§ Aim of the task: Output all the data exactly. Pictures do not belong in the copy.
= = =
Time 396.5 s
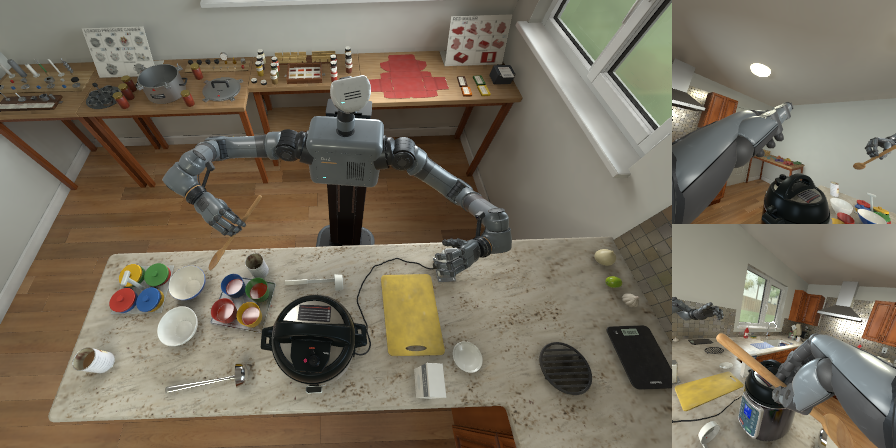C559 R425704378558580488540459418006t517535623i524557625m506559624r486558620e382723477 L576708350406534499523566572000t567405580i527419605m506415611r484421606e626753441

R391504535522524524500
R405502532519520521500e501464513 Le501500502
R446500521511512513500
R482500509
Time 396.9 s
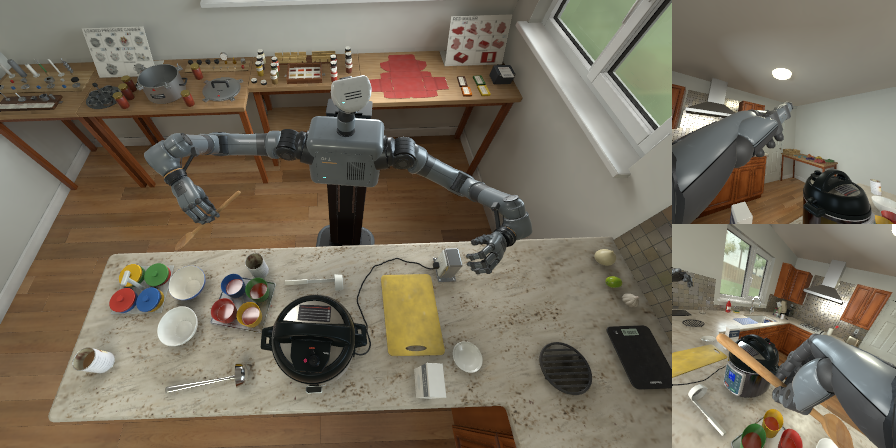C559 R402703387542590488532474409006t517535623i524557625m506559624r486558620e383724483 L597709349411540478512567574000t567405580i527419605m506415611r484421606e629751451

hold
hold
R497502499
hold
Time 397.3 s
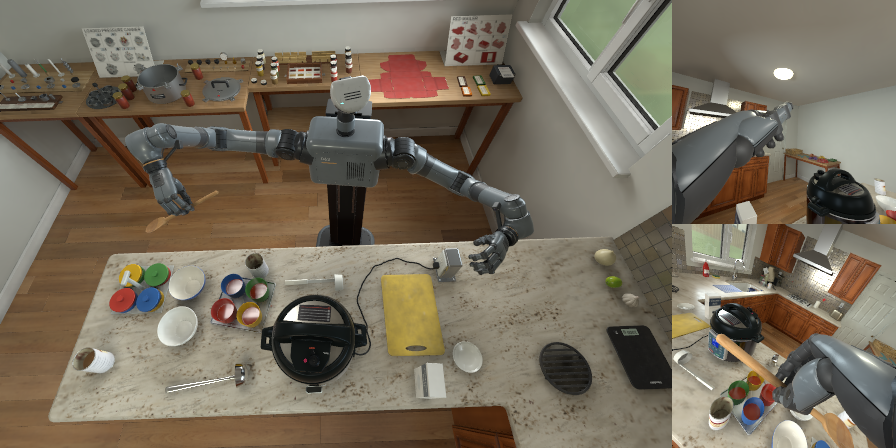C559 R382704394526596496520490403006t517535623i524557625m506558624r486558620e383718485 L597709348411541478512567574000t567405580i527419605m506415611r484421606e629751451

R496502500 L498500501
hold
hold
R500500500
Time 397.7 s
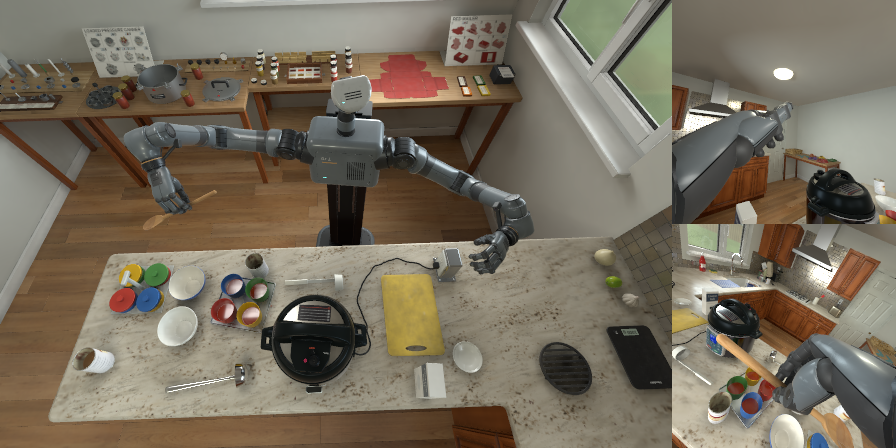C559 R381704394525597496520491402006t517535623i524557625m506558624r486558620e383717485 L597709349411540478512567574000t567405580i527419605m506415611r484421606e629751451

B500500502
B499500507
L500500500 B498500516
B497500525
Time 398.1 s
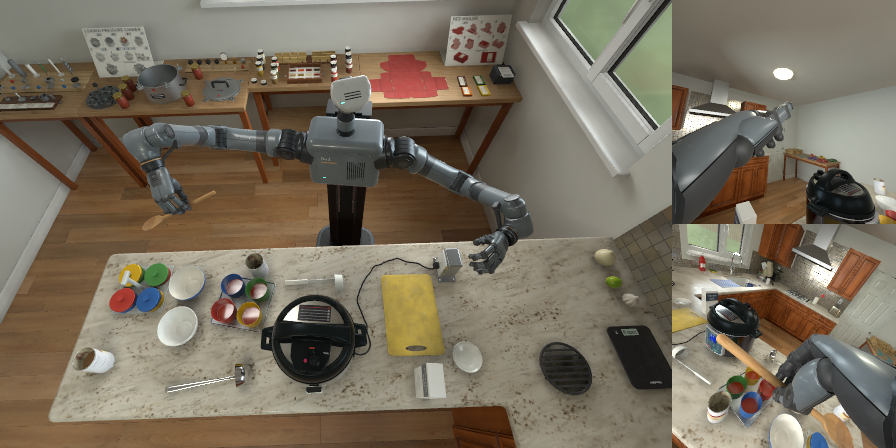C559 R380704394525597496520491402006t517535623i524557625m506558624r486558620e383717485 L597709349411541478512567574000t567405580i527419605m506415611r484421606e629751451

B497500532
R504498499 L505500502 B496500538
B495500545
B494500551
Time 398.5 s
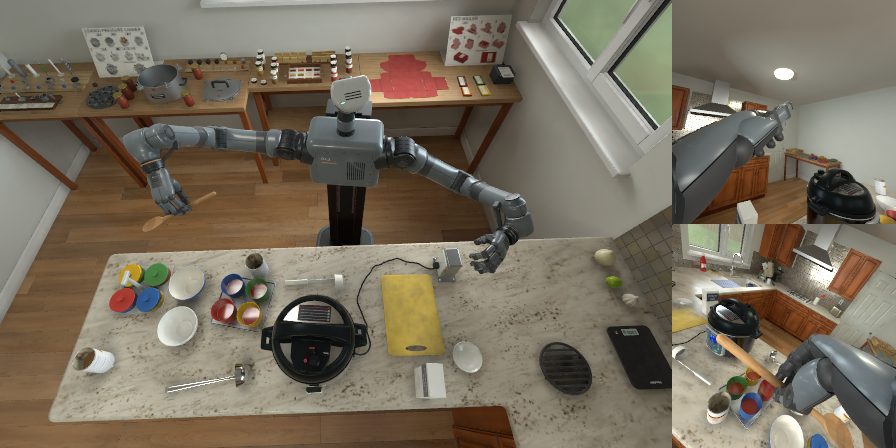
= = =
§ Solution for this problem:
Time 396.5 s
C559 R425704378558580488540459418006t517535623i524557625m506559624r486558620e382723477 L576708350406534499523566572000t567405580i527419605m506415611r484421606e626753441

R391504535522524524500
R405502532519520521500e501464513 Le501500502
R446500521511512513500
R482500509
Time 396.9 s
C559 R402703387542590488532474409006t517535623i524557625m506559624r486558620e383724483 L597709349411540478512567574000t567405580i527419605m506415611r484421606e629751451

hold
hold
R497502499
hold
Time 397.3 s
C559 R382704394526596496520490403006t517535623i524557625m506558624r486558620e383718485 L597709348411541478512567574000t567405580i527419605m506415611r484421606e629751451

R496502500 L498500501
hold
hold
R500500500
Time 397.7 s
C559 R381704394525597496520491402006t517535623i524557625m506558624r486558620e383717485 L597709349411540478512567574000t567405580i527419605m506415611r484421606e629751451

B500500502
B499500507
L500500500 B498500516
B497500525
Time 398.1 s
C559 R380704394525597496520491402006t517535623i524557625m506558624r486558620e383717485 L597709349411541478512567574000t567405580i527419605m506415611r484421606e629751451

B497500532
R504498499 L505500502 B496500538
B495500545
B494500551
Time 398.5 s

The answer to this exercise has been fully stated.